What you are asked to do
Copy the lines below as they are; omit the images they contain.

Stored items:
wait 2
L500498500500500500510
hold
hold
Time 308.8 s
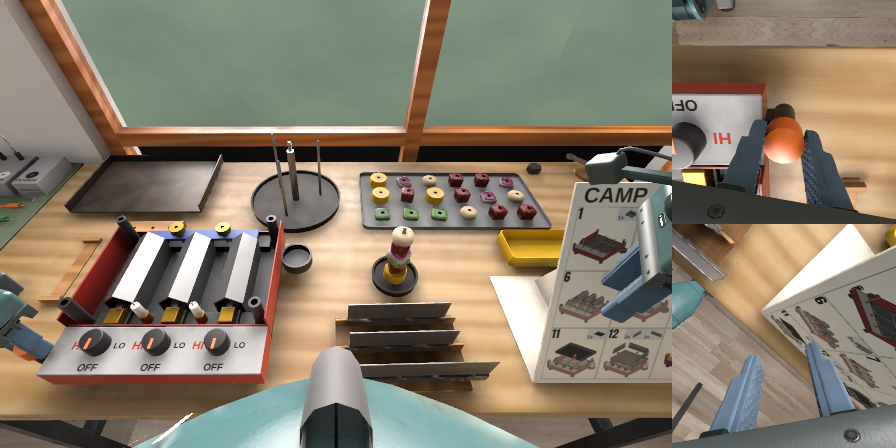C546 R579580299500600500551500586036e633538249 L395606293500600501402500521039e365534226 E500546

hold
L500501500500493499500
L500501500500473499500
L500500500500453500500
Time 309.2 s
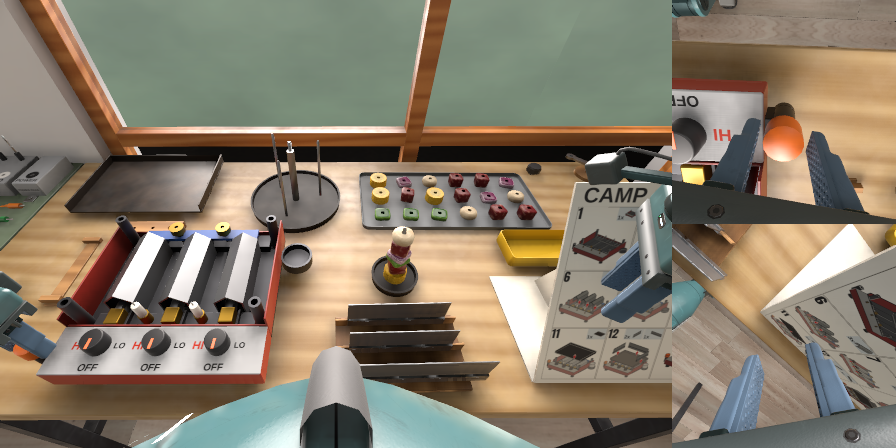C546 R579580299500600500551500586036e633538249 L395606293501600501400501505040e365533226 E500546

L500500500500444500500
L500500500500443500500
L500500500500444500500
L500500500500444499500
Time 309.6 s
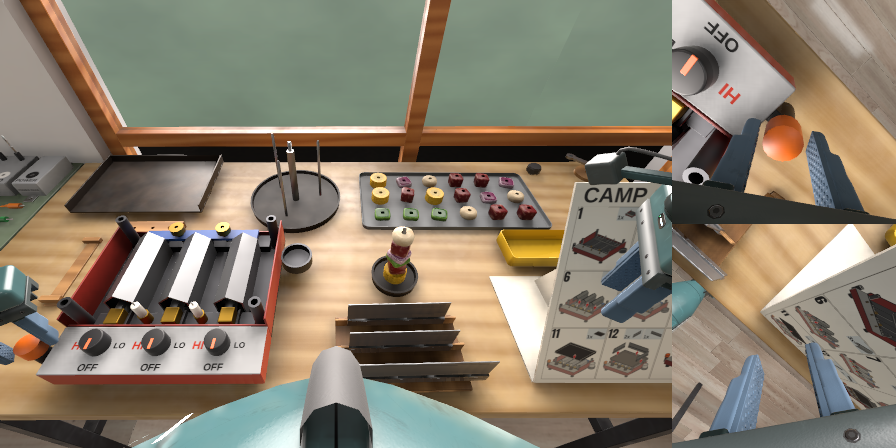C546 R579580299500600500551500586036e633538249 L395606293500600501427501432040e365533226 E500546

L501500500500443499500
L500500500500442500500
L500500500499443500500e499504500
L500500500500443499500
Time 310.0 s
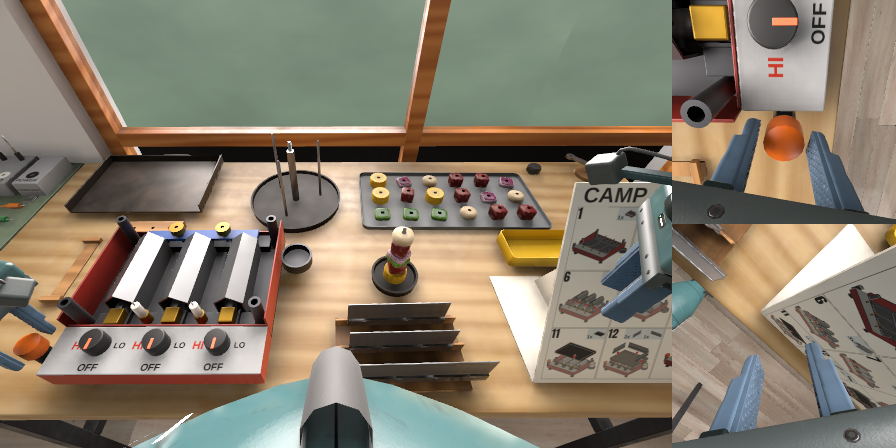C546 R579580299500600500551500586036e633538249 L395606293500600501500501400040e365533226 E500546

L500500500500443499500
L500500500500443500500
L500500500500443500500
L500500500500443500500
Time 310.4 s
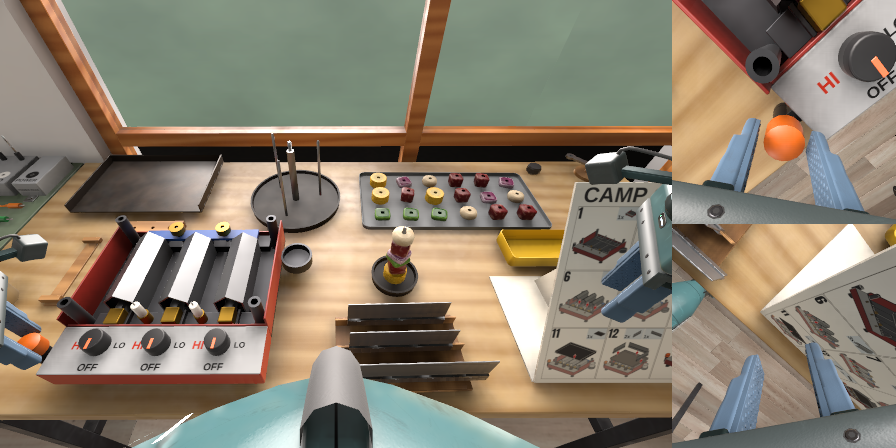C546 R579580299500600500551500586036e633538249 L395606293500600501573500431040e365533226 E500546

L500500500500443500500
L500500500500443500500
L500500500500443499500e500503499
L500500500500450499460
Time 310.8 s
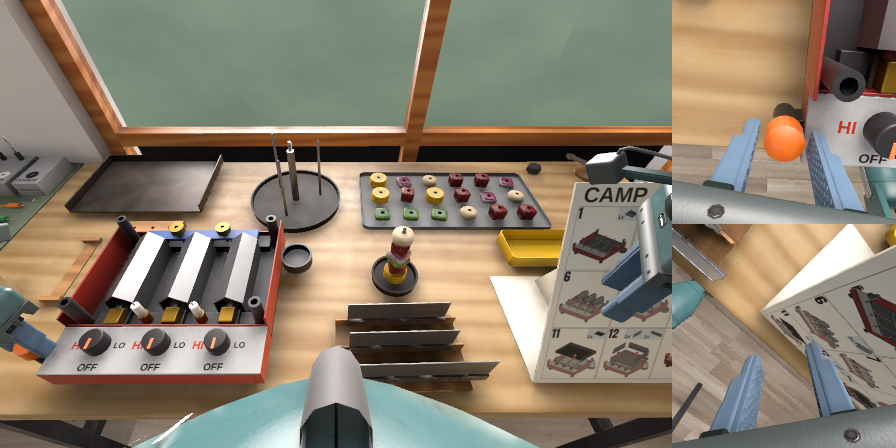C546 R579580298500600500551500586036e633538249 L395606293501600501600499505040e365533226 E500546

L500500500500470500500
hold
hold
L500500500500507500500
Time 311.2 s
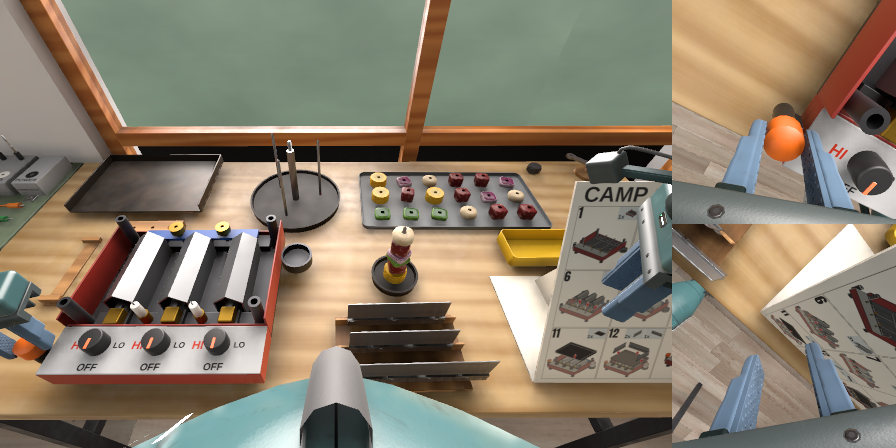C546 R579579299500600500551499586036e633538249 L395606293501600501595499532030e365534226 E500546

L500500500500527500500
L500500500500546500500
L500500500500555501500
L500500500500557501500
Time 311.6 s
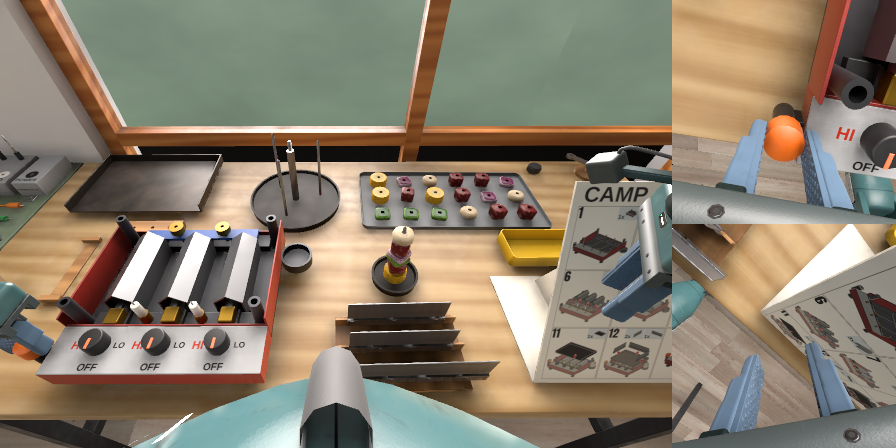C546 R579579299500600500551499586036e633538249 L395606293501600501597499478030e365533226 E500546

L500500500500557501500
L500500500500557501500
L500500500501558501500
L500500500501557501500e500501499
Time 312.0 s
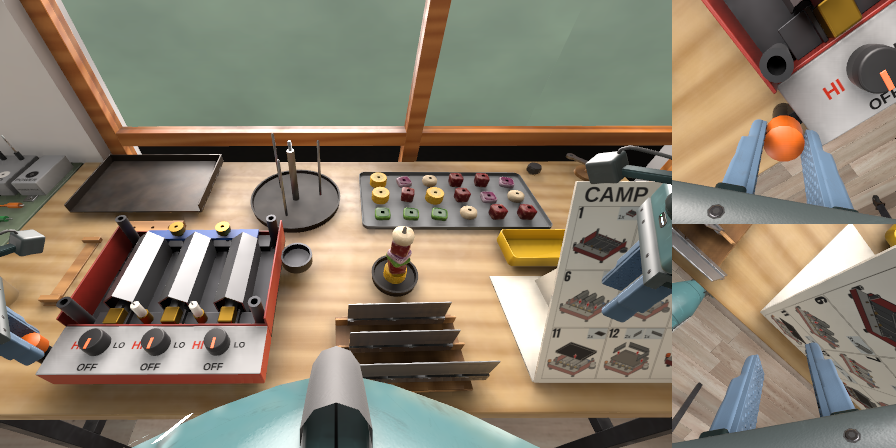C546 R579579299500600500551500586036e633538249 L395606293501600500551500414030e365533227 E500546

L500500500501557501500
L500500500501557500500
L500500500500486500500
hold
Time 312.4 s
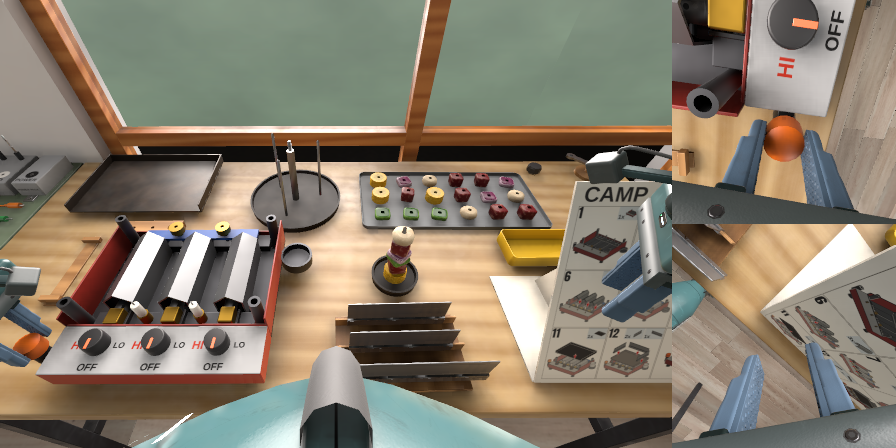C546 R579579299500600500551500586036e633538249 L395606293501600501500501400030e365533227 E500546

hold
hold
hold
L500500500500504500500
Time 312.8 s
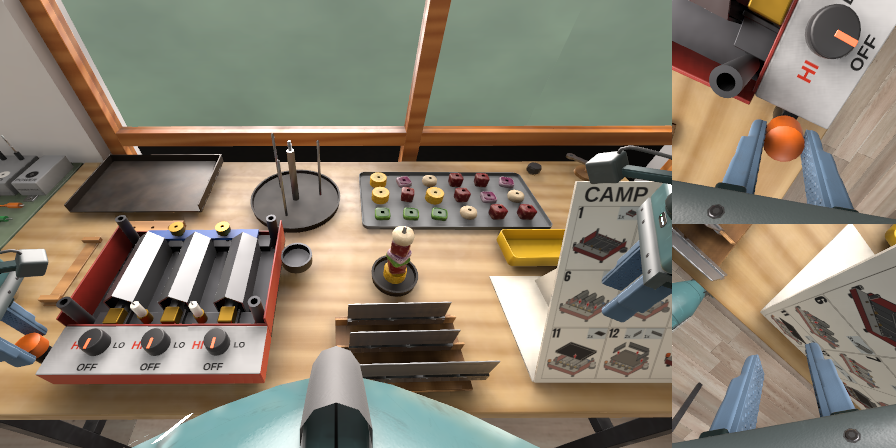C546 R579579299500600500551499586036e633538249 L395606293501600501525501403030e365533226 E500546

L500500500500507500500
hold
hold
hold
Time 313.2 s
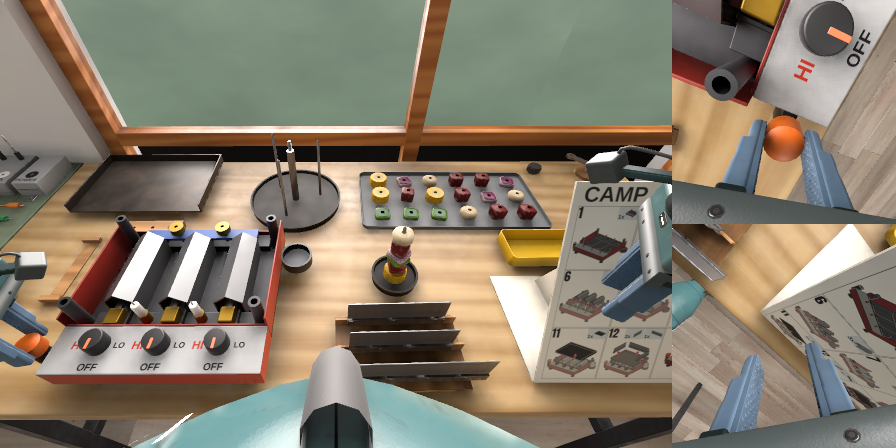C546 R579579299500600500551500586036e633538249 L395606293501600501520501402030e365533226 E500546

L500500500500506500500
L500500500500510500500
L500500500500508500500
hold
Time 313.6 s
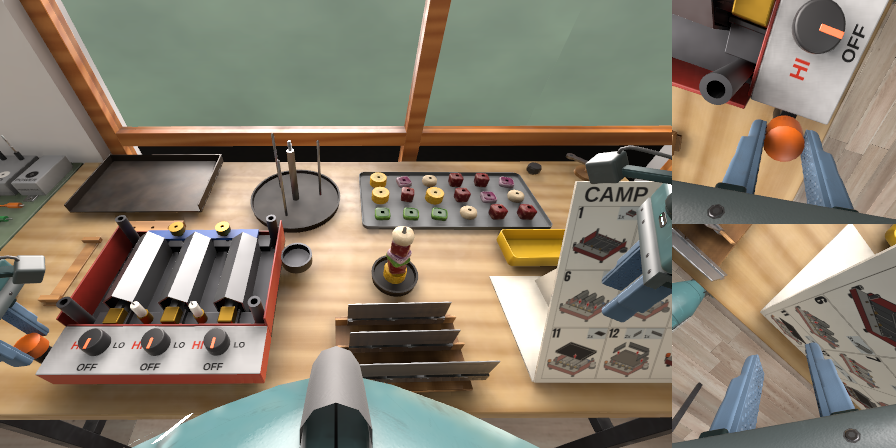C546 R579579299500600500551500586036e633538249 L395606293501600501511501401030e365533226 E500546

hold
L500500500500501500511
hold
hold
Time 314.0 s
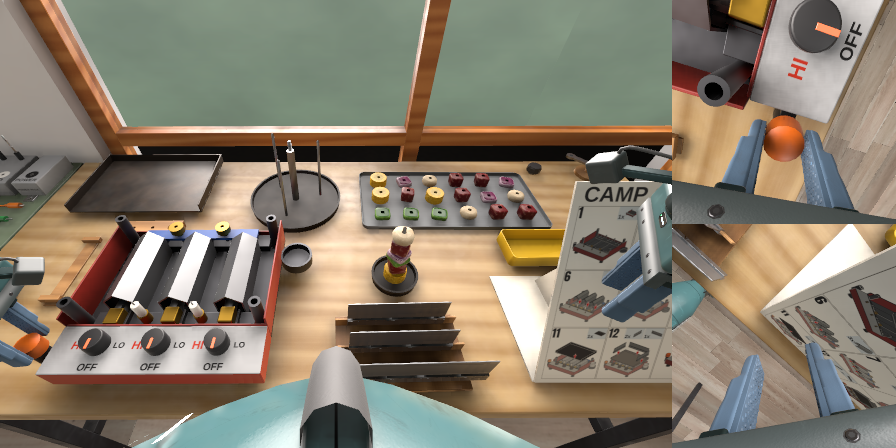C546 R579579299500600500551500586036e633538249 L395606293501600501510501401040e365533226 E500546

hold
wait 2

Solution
wait 2
L500498500500500500510
hold
hold
Time 308.8 s
C546 R579580299500600500551500586036e633538249 L395606293500600501402500521039e365534226 E500546

hold
L500501500500493499500
L500501500500473499500
L500500500500453500500
Time 309.2 s
C546 R579580299500600500551500586036e633538249 L395606293501600501400501505040e365533226 E500546

L500500500500444500500
L500500500500443500500
L500500500500444500500
L500500500500444499500
Time 309.6 s
C546 R579580299500600500551500586036e633538249 L395606293500600501427501432040e365533226 E500546

L501500500500443499500
L500500500500442500500
L500500500499443500500e499504500
L500500500500443499500
Time 310.0 s
C546 R579580299500600500551500586036e633538249 L395606293500600501500501400040e365533226 E500546

L500500500500443499500
L500500500500443500500
L500500500500443500500
L500500500500443500500
Time 310.4 s
C546 R579580299500600500551500586036e633538249 L395606293500600501573500431040e365533226 E500546

L500500500500443500500
L500500500500443500500
L500500500500443499500e500503499
L500500500500450499460
Time 310.8 s
C546 R579580298500600500551500586036e633538249 L395606293501600501600499505040e365533226 E500546

L500500500500470500500
hold
hold
L500500500500507500500
Time 311.2 s
C546 R579579299500600500551499586036e633538249 L395606293501600501595499532030e365534226 E500546

L500500500500527500500
L500500500500546500500
L500500500500555501500
L500500500500557501500
Time 311.6 s
C546 R579579299500600500551499586036e633538249 L395606293501600501597499478030e365533226 E500546

L500500500500557501500
L500500500500557501500
L500500500501558501500
L500500500501557501500e500501499
Time 312.0 s
C546 R579579299500600500551500586036e633538249 L395606293501600500551500414030e365533227 E500546

L500500500501557501500
L500500500501557500500
L500500500500486500500
hold
Time 312.4 s
C546 R579579299500600500551500586036e633538249 L395606293501600501500501400030e365533227 E500546

hold
hold
hold
L500500500500504500500
Time 312.8 s
C546 R579579299500600500551499586036e633538249 L395606293501600501525501403030e365533226 E500546

L500500500500507500500
hold
hold
hold
Time 313.2 s
C546 R579579299500600500551500586036e633538249 L395606293501600501520501402030e365533226 E500546

L500500500500506500500
L500500500500510500500
L500500500500508500500
hold
Time 313.6 s
C546 R579579299500600500551500586036e633538249 L395606293501600501511501401030e365533226 E500546

hold
L500500500500501500511
hold
hold
Time 314.0 s
C546 R579579299500600500551500586036e633538249 L395606293501600501510501401040e365533226 E500546

hold
wait 2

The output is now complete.